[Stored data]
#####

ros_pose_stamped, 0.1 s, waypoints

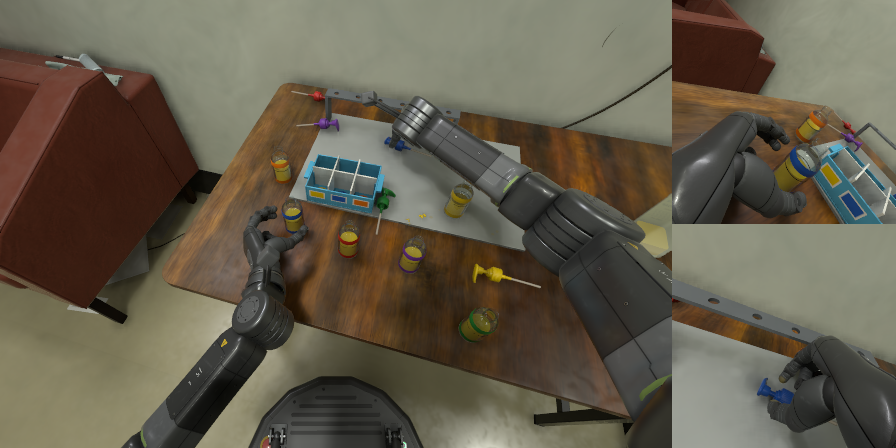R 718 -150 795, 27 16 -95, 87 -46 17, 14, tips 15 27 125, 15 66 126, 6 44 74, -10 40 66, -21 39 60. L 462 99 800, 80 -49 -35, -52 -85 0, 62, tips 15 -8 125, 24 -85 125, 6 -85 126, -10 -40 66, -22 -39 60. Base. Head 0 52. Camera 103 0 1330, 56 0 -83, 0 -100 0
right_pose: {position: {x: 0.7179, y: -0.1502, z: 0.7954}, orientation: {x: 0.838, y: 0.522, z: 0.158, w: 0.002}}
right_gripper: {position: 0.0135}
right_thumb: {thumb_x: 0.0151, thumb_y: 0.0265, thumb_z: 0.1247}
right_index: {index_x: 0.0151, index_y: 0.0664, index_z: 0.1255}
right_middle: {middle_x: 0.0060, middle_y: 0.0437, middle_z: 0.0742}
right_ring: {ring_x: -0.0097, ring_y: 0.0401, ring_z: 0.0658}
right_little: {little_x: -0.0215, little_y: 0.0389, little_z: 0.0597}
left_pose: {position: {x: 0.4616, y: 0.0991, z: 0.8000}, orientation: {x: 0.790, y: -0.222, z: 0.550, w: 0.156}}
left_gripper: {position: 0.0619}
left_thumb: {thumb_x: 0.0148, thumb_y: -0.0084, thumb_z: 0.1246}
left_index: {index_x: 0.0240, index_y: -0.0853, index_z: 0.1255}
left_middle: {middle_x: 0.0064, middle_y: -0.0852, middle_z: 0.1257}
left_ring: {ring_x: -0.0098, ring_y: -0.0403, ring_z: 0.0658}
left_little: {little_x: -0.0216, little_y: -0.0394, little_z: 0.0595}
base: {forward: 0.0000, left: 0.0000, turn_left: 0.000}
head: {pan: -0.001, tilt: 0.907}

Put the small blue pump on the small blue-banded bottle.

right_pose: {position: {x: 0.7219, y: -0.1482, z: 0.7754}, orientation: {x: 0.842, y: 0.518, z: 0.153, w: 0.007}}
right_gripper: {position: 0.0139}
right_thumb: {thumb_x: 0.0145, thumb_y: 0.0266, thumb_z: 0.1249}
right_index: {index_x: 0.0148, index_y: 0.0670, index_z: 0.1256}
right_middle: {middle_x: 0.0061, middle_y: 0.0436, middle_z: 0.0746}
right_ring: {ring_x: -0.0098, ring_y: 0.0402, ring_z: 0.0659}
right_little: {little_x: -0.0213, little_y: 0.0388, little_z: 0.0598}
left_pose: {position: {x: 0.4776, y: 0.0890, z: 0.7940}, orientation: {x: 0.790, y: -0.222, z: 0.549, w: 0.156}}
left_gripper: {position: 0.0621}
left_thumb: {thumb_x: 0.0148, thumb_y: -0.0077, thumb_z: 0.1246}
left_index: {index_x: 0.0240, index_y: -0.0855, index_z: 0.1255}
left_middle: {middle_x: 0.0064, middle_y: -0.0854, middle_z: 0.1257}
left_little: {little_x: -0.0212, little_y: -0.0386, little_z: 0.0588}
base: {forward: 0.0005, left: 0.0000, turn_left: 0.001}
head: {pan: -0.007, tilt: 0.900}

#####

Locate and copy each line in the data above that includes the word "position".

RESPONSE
right_pose: {position: {x: 0.7179, y: -0.1502, z: 0.7954}, orientation: {x: 0.838, y: 0.522, z: 0.158, w: 0.002}}
right_gripper: {position: 0.0135}
left_pose: {position: {x: 0.4616, y: 0.0991, z: 0.8000}, orientation: {x: 0.790, y: -0.222, z: 0.550, w: 0.156}}
left_gripper: {position: 0.0619}
right_pose: {position: {x: 0.7219, y: -0.1482, z: 0.7754}, orientation: {x: 0.842, y: 0.518, z: 0.153, w: 0.007}}
right_gripper: {position: 0.0139}
left_pose: {position: {x: 0.4776, y: 0.0890, z: 0.7940}, orientation: {x: 0.790, y: -0.222, z: 0.549, w: 0.156}}
left_gripper: {position: 0.0621}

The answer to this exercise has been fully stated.